Após pouco mais que quatro anos, qual é o estado do Iraque hoje? Em junho de 2007, 1.241 civis perderam suas vidas na violência. Em julho de 2007, a cifra aumentou para 1.650, enquanto entre as forças armadas dos EUA registou seu segundo índice mais baixo de perdas – apenas 70 tropas, mas mesmo assim, dois por dia, todos os dias, num total de mais de 3.600 tropas desde a invasão em Março de 2003.

Em somente um dia, 1 de agosto, 70 civis foram mortos e mais que 100 feridos em três ataques por bombas em Bagdade. Oito milhões de iraquianos estão agora em necessidade urgente de apoio de emergência: 4 milhões em necessidade imediata de ajuda de alimentação e auxílio humanitário, mais que dois milhões internamente deslocados (IDs), muitos sem sítio parte ir e mais que dois milhões de refugiados em Síria e Jordânia – de acordo com o relatório recente do Oxfam "Abordando o Desafio Humanitário no Iraque", a "crise de refugiados que mais rapidamente cresce no mundo".

43% de iraquianos vivem em "pobreza absoluta", os direitos da mulher quase desapareceram – as que arriscam sair sem véu podem ser estupradas ou então decapitadas à luz do dia – só 60% dos cidadãos que necessitam auxílio de alimentação têm acesso a isso, o índice de desemprego está agora acima de 50%, a desnutrição em crianças subiu de 19% (durante os ataques terroristas da OTAN e o bloqueio desumano nos 1990) a 28%, querendo dizer que carca de um terço das crianças do Iraque têm uma alimentação insuficiente.

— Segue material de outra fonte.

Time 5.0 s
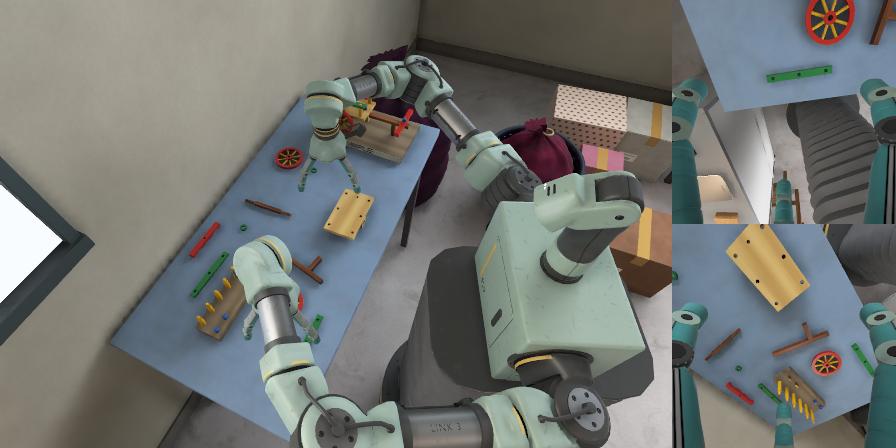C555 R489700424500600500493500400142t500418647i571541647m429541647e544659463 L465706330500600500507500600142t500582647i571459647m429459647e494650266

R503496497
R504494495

Dois milhões de pessoas não têm nenhum lar, nenhum trabalho, nenhum rendimento e acima de metade dos IDs tem acesso apenas esporádico a nutrição. 70% de iraquianos estão sem abastecimentos de água adequados, 80% estão sem saneamento básico e 40% dos quadros qualificados no Iraque deixaram o país.

A quem culpar para esta situação catastrófica? Em qualquer estado de lei civilizado, se alguém entra ilegalmente em outro lar, mata a família, estupra a esposa, destrói a propriedade e distribui contratos bilionários sem qualquer concurso aos amigos, é executado um devido processo legal, há uma acusação, um julgamento e encontra-se o culpado.

No caso do Iraque, o facto que o culpado seja tão fácil de identificar mas mesmo assim tão invisível, diz tudo sobre a ausência de um estado de lei na comunidade internacional no começo do terceiro milénio. Os Estados Unidos da América e seus aliados que perpetraram este ato chocante de terrorismo de estado devem ser responsabilizados, seus líderes julgados pelos crimes que foram cometidos.

Se não, as gerações futuras verão com incredulidade esta, uma das alturas mais escuras da história para a lei internacional e quaisquer normas básicas de decência humana.